Todo era atípico en el universo Schwarz a principios de 1972, cuando vio la luz este disco en su día desoído pero al que ahora solo podemos reservar parabienes. Para engordar el embrollo, a la formación se había sumado el guitarrista y cantautor Ian Gomm, que asume aquí la firma de cuatro de las 12 piezas y acentúa el viraje hacia The Band con las muy sólidas One more day o Range war. Pero es Lowe quien ya se acerca una velocidad de crucero de la que desde entonces apenas se ha apeado. La inmediatez a dos voces de Unknown number ya anticipa su perfil como artista en solitario, pero las reverencias se extienden por el refinado vals de Nightingale, la elegancia creciente de The last time I was fooled (con su órgano razonablemente dylanita, para no separarnos de la órbita de The Band) o la épica prudente del tema que da título al elepé.
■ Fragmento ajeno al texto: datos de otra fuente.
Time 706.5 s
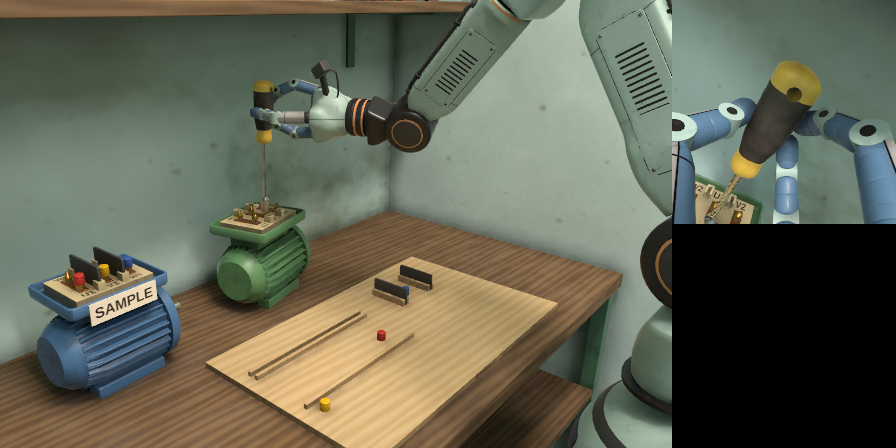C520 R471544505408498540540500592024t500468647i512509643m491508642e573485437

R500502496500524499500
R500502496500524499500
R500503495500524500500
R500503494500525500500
En la receta se añade otro ingrediente pintoresco, dos piezas más festivas y correosas, Ju ju man y Niki Hoeke speedway, que le tomaron prestadas a Jim Ford, un cantautor maldito de Kentucky con el que trabajaron durante 1971 en un disco que no llegó a ver la luz. Casi todo se salía de las pautas más comunes (también el epílogo, el muy vaquero instrumental Rockin’ chair) y Silver pistol no llegó a ningún sitio. Hoy se ha granjeado un hueco inamovible en nuestras preferencias más duraderas.